Mom wants to share pain, joy of autistic children
Jacqui Folks keeps the television quiet and doesn't ever use the vacuum cleaner around her 4-year-old son. He can't handle loud noises. She places objects in her home high enough that little Ethan has to "use his words" to get what he wants. She describes everything to Ethan in simple detail, hoping it will teach him skills to communicate with his parents, his siblings and his schoolmates.
Folks said she and her husband, Michael, have had to learn to be a new kind of parents since Ethan was diagnosed in March 2004 with pervasive developmental delays, the most common form of autism.
Because of trauma from a work-related accident while Folks was pregnant with Ethan, the boy was in and out of the hospital for the first two years of his life. It was only after those first difficult years that doctors were able to confirm his parents' suspicions that Ethan was developmentally delayed.
Since that time Folks has haunted the library, teaching herself all she can from books about autism.
"I've spent a year educating myself, and I still don't know all there is," she said.

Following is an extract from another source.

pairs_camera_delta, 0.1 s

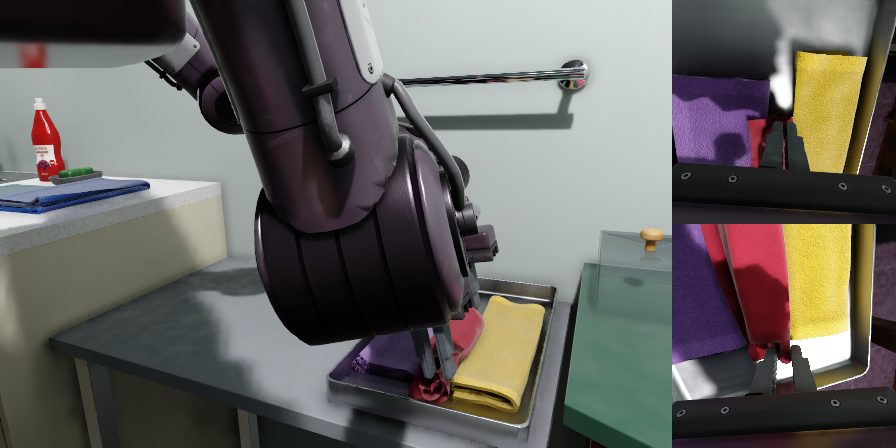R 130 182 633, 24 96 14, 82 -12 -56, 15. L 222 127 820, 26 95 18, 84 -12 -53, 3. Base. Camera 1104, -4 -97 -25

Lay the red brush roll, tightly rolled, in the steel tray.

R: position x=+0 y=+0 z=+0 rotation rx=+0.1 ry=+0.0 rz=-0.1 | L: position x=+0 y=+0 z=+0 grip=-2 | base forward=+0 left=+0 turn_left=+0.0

Today, Folks takes every teaching opportunity she can by constantly reinforcing the basics, such as colors. Instead of asking Ethan to put a toy in a bucket, she might ask him to put the yellow toy in the red bucket.
"I don't smother him, but I know he is going to learn the most right now," she said.
Folks said it was difficult for her to witness kids in Ethan's preschool noticing there was something different about her son.
"He's already getting picked on at school, which makes it hard," she said.
But Ethan is lucky because he has his 6-year-old brother, Bret, always watching out for him.
"He's overly protective of his brother," Folks said of Bret. "He loves him so much."
Ethan, whose speech is developed to a 2-year-old level, recently began speech therapy classes.
Folks said without a network of others in the area affected by autism, she would not have known about the speech therapy class and other opportunities available to help her son and her family. That is one reason she wants to form a local support group.
Folks is aware her family is not alone in dealing with autism. Through her research, she has learned there are at least six others in Eudora dealing with forms of autism, so she's decided to form a support group for those children and their families.
Because of privacy laws, Folks does not know the names of other autistic children in Eudora, making her unable to contact them. She decided it was up to her to get her information out to the public and get the group started.
"My main goal is helping other people," she said. "I just want to help parents."
Folks said sometimes all the support the parent of an autistic child needs is to know that others have been through it before. She said just having a list of phone numbers of others who have dealt with autism would help parents tremendously.
"Someone to say, 'Been there, done that. Here's what you should do,'" she said.
Folks is a member of the Douglas and Jefferson County Transition Council and the Parent Resource Network. The organization provides resources and support to parents of children with autism.
The Parent Resource Network will have a resource fair with speakers from 4 to 7 p.m. April 13 at Free State High School in Lawrence. The fair is open to anyone who would like to attend.